Senior Director, Pharmacometrics Bristol Myers Squibb Lower Gwynedd, Pennsylvania, United States
Disclosure(s):
Chuanpu Hu, PhD: No financial relationships to disclose
Objectives: Visual predictive check (VPC) is commonly used to evaluate pharmacometrics models [1,2]. However, certain misconceptions exist, and their performance may be hampered if patients with worse outcomes drop out earlier, as often occurs in clinical trials, especially in oncology [3,4]. While methods accounting for dropouts have appeared in literature [5,6], they vary in assumptions, flexibility, and performance, and the differences between them are not widely understood. This presentation aims to: • Elucidate which methods can be used to handle VPC with dropout • Provide a more informative VPC approach using confidence intervals
Methods: Two main dropout-VPC approaches, both parametric, were classified as the full and the conditional approaches in a theoretical framework to clarify their differences. In addition, a non-parametric approach using Cox proportional hazard was proposed with the conditional approach. Confidence intervals were included in VPC assessments. The practical performances of these approaches were illustrated with an application to the tumor growth dynamics (TGD) modeling of data from two cancer clinical trials of nivolumab and Docetaxel where patients were followed until disease progression. The dataset consisted of 855 patients, with 3504 tumor size measurements. VPCs using simulated dataset based on the study design were also conducted to further illustrate model performance.
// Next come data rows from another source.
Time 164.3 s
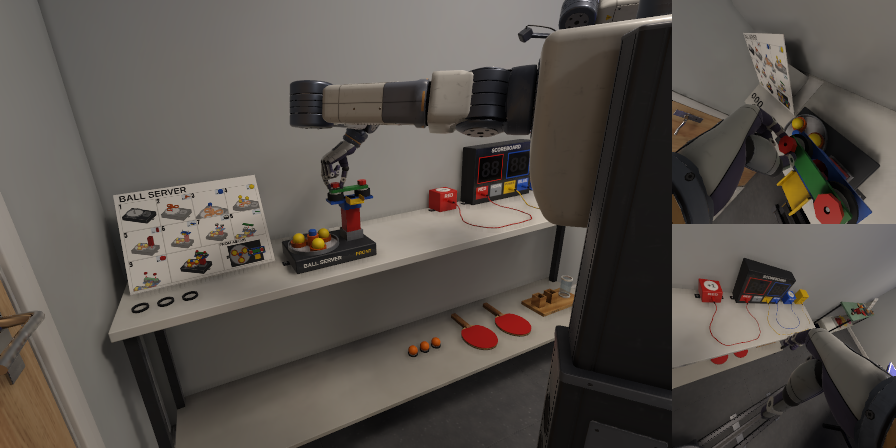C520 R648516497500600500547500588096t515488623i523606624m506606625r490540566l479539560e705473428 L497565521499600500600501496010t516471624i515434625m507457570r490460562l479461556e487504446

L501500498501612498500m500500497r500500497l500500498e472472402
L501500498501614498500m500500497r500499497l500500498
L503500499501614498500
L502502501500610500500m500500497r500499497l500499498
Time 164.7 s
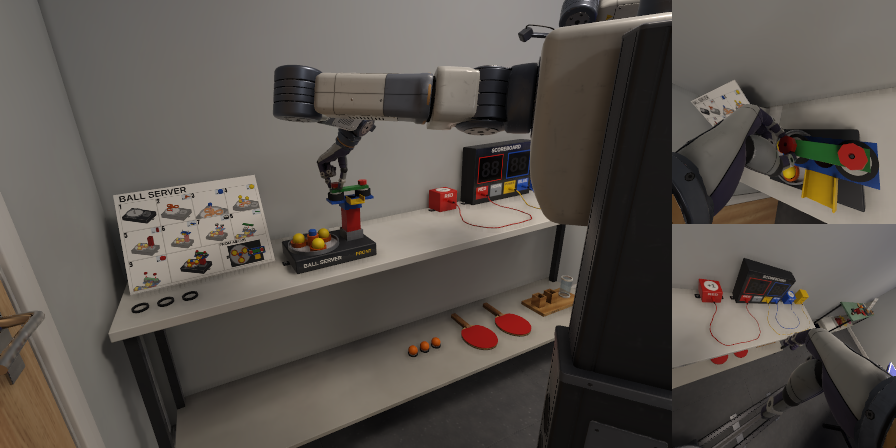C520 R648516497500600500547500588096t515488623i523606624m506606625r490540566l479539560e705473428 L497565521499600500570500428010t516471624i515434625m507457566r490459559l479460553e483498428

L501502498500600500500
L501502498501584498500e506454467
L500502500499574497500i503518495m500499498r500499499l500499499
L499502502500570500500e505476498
Results: A modified Wang model was developed for TGD data. A Weibull model was also developed to facilitate the parametric dropout-VPC methods. Confidence intervals were shown to add information. VPC results based on the real as well as simulated data showed that the more familiar full approach did not provide meaningful improvement for TGD model evaluation over the naive approach of not adjusting for dropout, and could be outperformed by the conditional approach using either the Weibull model or the Cox proportional hazard model.
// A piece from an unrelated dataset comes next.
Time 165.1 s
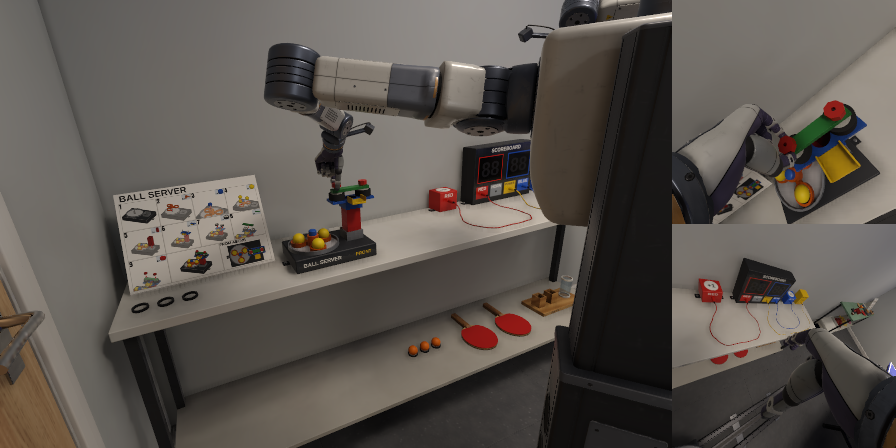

Conclusion: Including confidence intervals in VPC should improve interpretation, the conditional approach was shown to be more generally applicable when dropout occurs, and the nonparametric approach could provide additional robustness.
Citations: [1] Post TM et al. (2008). Extensions to the visual predictive check to facilitate model performance evaluation. J Pharmacokinet Pharmacodyn 35 (2):185-202. [2] Bergstrand M et al. (2011). Prediction-Corrected Visual Predictive Checks for Diagnosing Nonlinear Mixed-Effects Models. The AAPS Journal 13 (2):143-151. [3] Hu C and Sale M (2003) A joint model for nonlinear longitudinal data with informative dropout. J Pharmacokinet Pharmacodyn 30 (1):83-103. [4] Ruiz-Garcia A et al. (2023). A comprehensive regulatory and industry review of modeling and simulation practices in oncology clinical drug development. J Pharmacokinet Pharmacodyn 50 (3):147-172. [5] Mandema JW and Stanski DR (1996) opulation pharmacodynamic model for ketorolac analgesia. Clin Pharmacol Ther 60 (6):619-635. [6] Hu C et al. (2011). Informative dropout modeling of longitudinal ordered categorical data and model validation: application to exposure-response modeling of physician's global assessment score for ustekinumab in patients with psoriasis. J Pharmacokinet Pharmacodyn 38 (2):237-260.